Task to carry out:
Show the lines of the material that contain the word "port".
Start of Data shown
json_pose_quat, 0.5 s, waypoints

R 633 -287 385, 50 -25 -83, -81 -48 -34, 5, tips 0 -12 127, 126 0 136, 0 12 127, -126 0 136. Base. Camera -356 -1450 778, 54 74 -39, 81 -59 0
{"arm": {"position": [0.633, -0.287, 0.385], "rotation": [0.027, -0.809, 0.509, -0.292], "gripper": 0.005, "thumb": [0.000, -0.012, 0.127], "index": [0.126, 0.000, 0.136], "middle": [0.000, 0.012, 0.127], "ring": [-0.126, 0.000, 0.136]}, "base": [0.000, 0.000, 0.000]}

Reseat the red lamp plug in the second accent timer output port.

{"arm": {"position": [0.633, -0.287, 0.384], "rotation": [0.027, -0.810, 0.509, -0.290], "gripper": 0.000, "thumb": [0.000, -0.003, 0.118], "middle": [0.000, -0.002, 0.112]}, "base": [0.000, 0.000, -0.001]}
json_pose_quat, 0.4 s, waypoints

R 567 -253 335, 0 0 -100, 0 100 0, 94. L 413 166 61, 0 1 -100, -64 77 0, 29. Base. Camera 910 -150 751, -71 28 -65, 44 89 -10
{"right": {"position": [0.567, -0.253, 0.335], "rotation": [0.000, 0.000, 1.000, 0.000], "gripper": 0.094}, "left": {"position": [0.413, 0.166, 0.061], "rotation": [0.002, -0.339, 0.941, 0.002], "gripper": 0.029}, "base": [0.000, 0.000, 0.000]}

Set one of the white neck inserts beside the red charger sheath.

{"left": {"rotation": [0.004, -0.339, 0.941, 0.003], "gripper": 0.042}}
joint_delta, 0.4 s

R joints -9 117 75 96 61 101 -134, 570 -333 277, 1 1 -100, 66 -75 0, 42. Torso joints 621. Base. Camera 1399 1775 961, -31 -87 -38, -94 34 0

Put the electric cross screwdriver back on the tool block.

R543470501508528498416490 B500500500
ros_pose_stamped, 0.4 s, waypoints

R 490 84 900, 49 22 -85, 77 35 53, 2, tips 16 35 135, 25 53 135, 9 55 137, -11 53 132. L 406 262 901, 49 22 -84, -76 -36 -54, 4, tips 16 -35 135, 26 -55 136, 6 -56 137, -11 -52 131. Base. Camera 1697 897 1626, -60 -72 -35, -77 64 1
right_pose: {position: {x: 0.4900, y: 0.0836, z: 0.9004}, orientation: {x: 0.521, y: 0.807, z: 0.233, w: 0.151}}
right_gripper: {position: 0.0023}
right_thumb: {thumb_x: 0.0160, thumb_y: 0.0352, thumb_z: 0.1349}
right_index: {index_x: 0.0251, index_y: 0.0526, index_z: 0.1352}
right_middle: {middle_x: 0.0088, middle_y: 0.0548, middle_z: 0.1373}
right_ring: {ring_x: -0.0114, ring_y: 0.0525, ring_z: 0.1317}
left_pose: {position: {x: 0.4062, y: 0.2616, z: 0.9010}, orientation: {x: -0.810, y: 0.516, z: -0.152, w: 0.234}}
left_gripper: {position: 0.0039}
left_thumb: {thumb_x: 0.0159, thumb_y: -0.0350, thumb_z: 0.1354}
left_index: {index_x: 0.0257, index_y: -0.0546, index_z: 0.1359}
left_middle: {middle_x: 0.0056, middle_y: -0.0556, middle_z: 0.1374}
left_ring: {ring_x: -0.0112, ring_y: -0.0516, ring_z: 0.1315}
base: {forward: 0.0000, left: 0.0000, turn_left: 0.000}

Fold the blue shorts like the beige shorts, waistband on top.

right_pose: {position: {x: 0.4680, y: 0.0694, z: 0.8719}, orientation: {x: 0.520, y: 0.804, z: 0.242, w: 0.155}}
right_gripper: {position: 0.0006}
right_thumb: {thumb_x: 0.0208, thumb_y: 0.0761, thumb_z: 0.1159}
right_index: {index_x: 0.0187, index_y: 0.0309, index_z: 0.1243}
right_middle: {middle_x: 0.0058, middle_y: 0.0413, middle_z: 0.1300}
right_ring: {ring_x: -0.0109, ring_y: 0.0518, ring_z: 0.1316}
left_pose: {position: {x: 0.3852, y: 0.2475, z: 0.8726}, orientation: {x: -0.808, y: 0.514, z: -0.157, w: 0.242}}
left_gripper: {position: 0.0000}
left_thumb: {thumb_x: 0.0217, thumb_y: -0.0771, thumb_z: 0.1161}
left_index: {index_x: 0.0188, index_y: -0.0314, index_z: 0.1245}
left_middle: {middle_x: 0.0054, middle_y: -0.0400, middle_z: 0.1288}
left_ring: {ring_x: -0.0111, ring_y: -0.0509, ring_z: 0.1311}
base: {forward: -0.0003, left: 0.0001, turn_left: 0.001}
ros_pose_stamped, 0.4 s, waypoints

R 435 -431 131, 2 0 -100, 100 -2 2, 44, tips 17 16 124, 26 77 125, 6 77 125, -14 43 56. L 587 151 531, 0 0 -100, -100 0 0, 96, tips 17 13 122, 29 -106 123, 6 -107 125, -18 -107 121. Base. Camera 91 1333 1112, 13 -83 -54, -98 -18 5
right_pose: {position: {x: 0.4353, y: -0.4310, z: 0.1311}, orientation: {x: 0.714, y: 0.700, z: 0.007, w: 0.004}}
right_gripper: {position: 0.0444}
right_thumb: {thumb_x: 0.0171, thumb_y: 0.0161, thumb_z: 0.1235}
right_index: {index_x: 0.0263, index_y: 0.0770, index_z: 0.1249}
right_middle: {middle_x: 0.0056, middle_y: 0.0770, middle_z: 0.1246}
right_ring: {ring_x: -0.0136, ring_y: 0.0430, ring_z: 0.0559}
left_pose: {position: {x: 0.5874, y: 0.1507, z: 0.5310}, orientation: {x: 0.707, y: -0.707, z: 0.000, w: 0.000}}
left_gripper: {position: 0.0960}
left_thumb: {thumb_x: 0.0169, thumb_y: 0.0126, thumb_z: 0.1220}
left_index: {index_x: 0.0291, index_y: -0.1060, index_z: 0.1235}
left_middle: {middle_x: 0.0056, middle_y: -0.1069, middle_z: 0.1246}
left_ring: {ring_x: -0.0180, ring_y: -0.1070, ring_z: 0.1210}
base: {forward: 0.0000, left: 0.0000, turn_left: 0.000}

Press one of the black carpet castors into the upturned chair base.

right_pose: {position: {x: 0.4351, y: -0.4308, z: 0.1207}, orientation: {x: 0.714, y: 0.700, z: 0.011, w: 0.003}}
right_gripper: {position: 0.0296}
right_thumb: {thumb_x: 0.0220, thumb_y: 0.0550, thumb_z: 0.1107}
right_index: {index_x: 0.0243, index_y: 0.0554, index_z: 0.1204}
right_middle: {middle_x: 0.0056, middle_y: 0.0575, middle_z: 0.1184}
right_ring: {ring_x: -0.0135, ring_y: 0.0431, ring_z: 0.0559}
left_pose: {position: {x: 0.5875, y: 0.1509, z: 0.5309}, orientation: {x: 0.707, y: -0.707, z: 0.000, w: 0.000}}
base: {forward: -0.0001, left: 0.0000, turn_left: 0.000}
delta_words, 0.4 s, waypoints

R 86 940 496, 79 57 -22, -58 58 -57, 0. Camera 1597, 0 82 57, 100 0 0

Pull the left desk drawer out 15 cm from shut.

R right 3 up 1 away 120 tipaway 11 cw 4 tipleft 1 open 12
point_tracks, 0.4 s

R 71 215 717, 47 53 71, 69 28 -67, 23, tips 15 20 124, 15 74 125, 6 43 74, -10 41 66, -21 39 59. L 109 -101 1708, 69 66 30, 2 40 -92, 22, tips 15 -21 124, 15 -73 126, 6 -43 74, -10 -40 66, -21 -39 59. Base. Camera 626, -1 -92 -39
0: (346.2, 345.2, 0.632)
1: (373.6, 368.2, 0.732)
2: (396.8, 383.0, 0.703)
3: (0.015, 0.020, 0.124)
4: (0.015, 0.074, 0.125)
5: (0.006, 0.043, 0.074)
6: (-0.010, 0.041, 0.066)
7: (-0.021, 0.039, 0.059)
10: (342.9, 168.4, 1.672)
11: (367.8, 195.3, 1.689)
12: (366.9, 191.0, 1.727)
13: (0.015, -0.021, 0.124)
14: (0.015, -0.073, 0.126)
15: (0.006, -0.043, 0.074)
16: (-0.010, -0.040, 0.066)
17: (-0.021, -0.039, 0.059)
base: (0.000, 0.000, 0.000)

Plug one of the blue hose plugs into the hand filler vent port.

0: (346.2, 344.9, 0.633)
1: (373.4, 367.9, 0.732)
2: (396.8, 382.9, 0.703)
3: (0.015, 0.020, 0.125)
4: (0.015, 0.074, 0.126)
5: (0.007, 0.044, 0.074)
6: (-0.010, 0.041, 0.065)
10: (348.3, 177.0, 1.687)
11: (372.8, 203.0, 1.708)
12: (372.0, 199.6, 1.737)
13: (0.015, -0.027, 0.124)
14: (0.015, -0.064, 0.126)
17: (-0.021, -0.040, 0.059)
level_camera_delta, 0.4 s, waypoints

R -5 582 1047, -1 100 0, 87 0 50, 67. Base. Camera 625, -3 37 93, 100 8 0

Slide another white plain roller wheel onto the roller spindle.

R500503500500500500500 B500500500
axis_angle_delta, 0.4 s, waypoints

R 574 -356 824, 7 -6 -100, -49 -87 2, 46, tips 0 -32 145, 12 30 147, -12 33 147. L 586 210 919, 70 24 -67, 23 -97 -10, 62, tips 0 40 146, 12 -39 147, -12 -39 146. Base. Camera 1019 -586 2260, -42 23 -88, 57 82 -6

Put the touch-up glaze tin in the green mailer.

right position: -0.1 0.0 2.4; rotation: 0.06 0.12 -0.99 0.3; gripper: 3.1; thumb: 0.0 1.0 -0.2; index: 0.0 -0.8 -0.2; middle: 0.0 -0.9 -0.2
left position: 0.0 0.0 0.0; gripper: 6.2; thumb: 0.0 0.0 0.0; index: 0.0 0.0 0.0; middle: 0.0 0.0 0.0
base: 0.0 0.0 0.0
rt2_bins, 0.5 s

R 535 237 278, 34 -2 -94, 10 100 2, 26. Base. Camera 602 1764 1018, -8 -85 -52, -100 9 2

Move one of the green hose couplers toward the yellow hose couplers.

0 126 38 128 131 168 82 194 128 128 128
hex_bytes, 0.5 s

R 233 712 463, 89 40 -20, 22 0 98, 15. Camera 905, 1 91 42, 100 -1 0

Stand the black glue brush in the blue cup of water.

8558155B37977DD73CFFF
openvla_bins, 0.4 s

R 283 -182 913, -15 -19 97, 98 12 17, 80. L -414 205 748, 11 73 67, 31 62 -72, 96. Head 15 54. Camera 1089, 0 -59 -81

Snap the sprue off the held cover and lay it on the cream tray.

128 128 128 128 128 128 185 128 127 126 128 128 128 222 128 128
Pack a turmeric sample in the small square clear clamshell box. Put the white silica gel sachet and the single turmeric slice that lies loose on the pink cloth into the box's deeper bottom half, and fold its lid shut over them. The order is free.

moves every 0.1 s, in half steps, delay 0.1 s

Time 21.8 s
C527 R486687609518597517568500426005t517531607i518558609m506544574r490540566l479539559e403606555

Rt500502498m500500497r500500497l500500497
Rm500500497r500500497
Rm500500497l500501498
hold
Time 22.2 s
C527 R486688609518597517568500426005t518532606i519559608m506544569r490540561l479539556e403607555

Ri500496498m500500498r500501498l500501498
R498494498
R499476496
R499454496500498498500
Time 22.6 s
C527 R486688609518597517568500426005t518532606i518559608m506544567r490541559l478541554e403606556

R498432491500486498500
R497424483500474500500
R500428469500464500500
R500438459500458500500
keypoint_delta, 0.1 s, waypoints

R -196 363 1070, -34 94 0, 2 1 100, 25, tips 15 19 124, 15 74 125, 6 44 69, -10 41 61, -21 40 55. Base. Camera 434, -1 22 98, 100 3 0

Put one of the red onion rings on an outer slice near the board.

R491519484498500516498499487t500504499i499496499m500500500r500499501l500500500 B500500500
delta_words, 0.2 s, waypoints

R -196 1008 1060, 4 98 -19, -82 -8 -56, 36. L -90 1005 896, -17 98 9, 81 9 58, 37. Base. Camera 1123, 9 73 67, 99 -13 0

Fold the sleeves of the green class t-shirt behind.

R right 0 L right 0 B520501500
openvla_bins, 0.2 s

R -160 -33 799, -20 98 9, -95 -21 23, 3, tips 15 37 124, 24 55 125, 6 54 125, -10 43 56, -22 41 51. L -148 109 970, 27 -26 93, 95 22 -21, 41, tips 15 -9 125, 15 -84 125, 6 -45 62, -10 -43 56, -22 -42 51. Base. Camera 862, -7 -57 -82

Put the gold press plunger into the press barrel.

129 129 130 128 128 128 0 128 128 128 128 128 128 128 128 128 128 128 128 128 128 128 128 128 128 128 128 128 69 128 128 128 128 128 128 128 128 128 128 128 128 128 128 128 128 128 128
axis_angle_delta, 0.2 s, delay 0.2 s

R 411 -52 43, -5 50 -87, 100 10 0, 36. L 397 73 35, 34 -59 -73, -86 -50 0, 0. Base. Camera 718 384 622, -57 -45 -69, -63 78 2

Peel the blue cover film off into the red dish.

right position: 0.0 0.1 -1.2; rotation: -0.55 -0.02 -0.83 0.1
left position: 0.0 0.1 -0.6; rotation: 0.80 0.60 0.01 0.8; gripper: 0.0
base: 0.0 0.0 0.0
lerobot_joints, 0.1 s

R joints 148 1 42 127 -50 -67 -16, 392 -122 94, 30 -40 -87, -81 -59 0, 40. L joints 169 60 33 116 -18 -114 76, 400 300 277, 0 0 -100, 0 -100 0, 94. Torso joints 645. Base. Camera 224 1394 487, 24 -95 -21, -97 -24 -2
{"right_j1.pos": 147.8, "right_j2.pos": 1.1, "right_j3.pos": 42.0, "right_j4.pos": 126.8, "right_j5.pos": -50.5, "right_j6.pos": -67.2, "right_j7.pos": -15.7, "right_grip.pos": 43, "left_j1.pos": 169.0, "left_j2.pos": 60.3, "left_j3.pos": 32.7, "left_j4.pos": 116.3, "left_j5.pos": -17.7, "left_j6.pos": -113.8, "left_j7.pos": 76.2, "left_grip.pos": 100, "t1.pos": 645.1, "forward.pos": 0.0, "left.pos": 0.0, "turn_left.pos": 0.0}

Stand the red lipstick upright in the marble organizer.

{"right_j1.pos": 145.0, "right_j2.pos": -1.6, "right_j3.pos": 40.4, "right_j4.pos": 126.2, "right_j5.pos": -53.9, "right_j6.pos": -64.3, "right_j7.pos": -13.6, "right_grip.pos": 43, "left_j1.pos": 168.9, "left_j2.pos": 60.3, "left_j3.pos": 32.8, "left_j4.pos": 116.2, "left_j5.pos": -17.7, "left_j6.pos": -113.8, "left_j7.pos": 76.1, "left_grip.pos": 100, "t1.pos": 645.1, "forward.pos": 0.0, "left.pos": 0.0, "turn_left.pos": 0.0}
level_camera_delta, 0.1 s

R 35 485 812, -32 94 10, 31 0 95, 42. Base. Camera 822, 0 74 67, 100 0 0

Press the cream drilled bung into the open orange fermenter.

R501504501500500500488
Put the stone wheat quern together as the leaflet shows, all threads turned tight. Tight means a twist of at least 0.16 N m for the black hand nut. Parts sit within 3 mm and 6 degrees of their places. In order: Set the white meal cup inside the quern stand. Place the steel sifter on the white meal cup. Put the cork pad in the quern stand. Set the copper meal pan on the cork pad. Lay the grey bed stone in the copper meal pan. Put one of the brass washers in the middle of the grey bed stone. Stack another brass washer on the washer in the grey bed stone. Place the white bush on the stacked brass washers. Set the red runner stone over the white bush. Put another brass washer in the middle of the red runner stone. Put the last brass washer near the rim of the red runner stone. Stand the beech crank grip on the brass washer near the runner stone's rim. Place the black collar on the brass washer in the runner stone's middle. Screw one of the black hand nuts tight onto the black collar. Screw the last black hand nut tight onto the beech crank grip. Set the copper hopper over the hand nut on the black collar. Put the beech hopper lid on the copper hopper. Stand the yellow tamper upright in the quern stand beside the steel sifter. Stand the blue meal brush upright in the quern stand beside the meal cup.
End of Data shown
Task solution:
Reseat the red lamp plug in the second accent timer output port.
Plug one of the blue hose plugs into the hand filler vent port.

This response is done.